For the fine jewelers lining Chicago’s West Devon Avenue, business has shown that this year’s Diwali festival of lights has been less than stellar.

With the price of gold in the commodities markets hovering at $755 an ounce and an economic crisis in full effect, fine gold jewelry has become out of reach for many South Asian immigrants, who have traditionally celebrated the Hindu festival. The festival signifies a new year of luck and wealth, with the exchange of ornaments glistening with this precious metal.

Yet keeping in tradition has led to a demand for costume jewelry and imitation gold.

“People basically don’t have the money or don’t have the mood to buy anything,” says Nari Nagrani, the owner of West Devon Avenue’s bridal and jewelry shop, Niketan. “It is like someone is sick at home, you don’t feel like leaving the house.”

Tuesday marked the conclusion of the week long Diwali celebration, when many South Asian businesses open new account books and begin their financial year anew. While not all businesses follow this calendar, it is obvious that those interviewed are wary of ushering in the new year with declining sales and fluctuating gold prices.

For Raj Jewels, whose necklaces average $3,500 to $4,000, sales have plunged 30 percent from last year. Asked if there had been a surge during the Diwali holiday, Bhusan Tuleshar, and employee of Raj, said, “unfortunately no.”

Yet maintaining convention still has cash registers ringing, with a current trend toward purchasing more high-end costume jewelry. While jewelers dealing exclusively in gold products may be suffering, merchants selling well-made imitation products have seen a spike in sales.

“We did sell a lot of jewelry before the festival,” said Maria Fatima, an employee of Taj Sari Palace, which deals exclusively in costume jewelry. “I have definitely seen an improvement in sales,” Fatima said. Who went on say an average purchase of imitation gold bangles and necklaces ranges from $75 to $200.

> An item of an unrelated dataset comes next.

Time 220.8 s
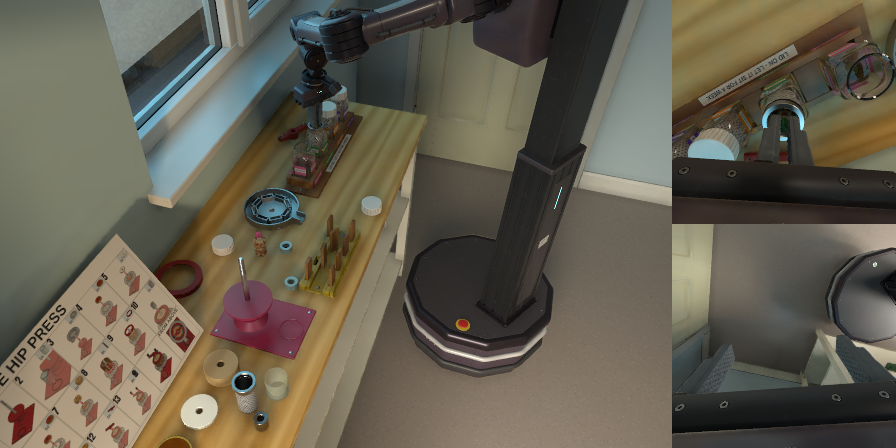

Nagrani said, “We will order more costume jewelry because there is a market. Generally people are doing more business in the high end costume jewelry.”

Sahil, a premier sari shop on West Devon Avenue also deals exclusively in costume jewelry, a more affordable and realistic option for those hoping to match their baubles to the custom made saris Sahil crafts. “People like it because it’s cheap, and it looks real,” says Apexa Katel, a sales associate at Sahil.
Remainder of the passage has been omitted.